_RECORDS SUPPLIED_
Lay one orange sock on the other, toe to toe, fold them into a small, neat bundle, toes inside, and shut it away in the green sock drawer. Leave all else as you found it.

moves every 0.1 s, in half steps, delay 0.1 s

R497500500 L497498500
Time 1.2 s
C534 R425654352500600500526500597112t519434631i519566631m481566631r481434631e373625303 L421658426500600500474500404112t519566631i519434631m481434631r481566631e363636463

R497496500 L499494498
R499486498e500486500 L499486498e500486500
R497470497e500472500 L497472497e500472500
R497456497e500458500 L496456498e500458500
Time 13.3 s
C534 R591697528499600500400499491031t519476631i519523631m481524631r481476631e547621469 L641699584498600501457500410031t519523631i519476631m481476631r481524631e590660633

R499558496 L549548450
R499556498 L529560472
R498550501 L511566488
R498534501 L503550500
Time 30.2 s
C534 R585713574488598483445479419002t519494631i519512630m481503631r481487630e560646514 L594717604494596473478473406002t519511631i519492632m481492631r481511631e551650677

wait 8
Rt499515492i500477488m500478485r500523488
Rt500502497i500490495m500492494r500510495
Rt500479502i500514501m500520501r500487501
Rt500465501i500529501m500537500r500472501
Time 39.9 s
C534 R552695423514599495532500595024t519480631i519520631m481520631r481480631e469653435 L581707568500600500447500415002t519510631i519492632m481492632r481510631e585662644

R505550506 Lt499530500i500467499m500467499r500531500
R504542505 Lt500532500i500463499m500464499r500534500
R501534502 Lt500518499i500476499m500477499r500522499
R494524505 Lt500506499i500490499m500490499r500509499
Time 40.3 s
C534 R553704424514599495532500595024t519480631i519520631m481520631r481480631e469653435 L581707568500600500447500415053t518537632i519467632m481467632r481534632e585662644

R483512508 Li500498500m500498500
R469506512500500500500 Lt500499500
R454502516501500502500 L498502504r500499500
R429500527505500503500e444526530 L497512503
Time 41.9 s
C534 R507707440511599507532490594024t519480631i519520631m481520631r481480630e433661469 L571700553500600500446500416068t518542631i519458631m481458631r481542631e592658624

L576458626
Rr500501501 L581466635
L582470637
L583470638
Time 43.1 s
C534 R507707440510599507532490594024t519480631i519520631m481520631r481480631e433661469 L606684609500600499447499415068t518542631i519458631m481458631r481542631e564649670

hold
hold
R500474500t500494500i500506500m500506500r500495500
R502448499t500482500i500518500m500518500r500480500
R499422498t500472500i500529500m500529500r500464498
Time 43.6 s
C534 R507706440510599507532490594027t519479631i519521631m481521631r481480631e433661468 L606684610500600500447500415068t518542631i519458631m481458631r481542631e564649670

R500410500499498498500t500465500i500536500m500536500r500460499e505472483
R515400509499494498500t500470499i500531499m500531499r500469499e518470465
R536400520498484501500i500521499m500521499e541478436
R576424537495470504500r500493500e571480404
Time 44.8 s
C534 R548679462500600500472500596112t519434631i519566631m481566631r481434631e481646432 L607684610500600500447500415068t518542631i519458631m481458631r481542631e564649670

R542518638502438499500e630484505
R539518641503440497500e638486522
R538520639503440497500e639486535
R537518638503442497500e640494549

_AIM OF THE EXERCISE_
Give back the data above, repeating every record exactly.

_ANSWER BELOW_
Lay one orange sock on the other, toe to toe, fold them into a small, neat bundle, toes inside, and shut it away in the green sock drawer. Leave all else as you found it.

moves every 0.1 s, in half steps, delay 0.1 s

R497500500 L497498500
Time 1.2 s
C534 R425654352500600500526500597112t519434631i519566631m481566631r481434631e373625303 L421658426500600500474500404112t519566631i519434631m481434631r481566631e363636463

R497496500 L499494498
R499486498e500486500 L499486498e500486500
R497470497e500472500 L497472497e500472500
R497456497e500458500 L496456498e500458500
Time 13.3 s
C534 R591697528499600500400499491031t519476631i519523631m481524631r481476631e547621469 L641699584498600501457500410031t519523631i519476631m481476631r481524631e590660633

R499558496 L549548450
R499556498 L529560472
R498550501 L511566488
R498534501 L503550500
Time 30.2 s
C534 R585713574488598483445479419002t519494631i519512630m481503631r481487630e560646514 L594717604494596473478473406002t519511631i519492632m481492631r481511631e551650677

wait 8
Rt499515492i500477488m500478485r500523488
Rt500502497i500490495m500492494r500510495
Rt500479502i500514501m500520501r500487501
Rt500465501i500529501m500537500r500472501
Time 39.9 s
C534 R552695423514599495532500595024t519480631i519520631m481520631r481480631e469653435 L581707568500600500447500415002t519510631i519492632m481492632r481510631e585662644

R505550506 Lt499530500i500467499m500467499r500531500
R504542505 Lt500532500i500463499m500464499r500534500
R501534502 Lt500518499i500476499m500477499r500522499
R494524505 Lt500506499i500490499m500490499r500509499
Time 40.3 s
C534 R553704424514599495532500595024t519480631i519520631m481520631r481480631e469653435 L581707568500600500447500415053t518537632i519467632m481467632r481534632e585662644

R483512508 Li500498500m500498500
R469506512500500500500 Lt500499500
R454502516501500502500 L498502504r500499500
R429500527505500503500e444526530 L497512503
Time 41.9 s
C534 R507707440511599507532490594024t519480631i519520631m481520631r481480630e433661469 L571700553500600500446500416068t518542631i519458631m481458631r481542631e592658624

L576458626
Rr500501501 L581466635
L582470637
L583470638
Time 43.1 s
C534 R507707440510599507532490594024t519480631i519520631m481520631r481480631e433661469 L606684609500600499447499415068t518542631i519458631m481458631r481542631e564649670

hold
hold
R500474500t500494500i500506500m500506500r500495500
R502448499t500482500i500518500m500518500r500480500
R499422498t500472500i500529500m500529500r500464498
Time 43.6 s
C534 R507706440510599507532490594027t519479631i519521631m481521631r481480631e433661468 L606684610500600500447500415068t518542631i519458631m481458631r481542631e564649670

R500410500499498498500t500465500i500536500m500536500r500460499e505472483
R515400509499494498500t500470499i500531499m500531499r500469499e518470465
R536400520498484501500i500521499m500521499e541478436
R576424537495470504500r500493500e571480404
Time 44.8 s
C534 R548679462500600500472500596112t519434631i519566631m481566631r481434631e481646432 L607684610500600500447500415068t518542631i519458631m481458631r481542631e564649670

R542518638502438499500e630484505
R539518641503440497500e638486522
R538520639503440497500e639486535
R537518638503442497500e640494549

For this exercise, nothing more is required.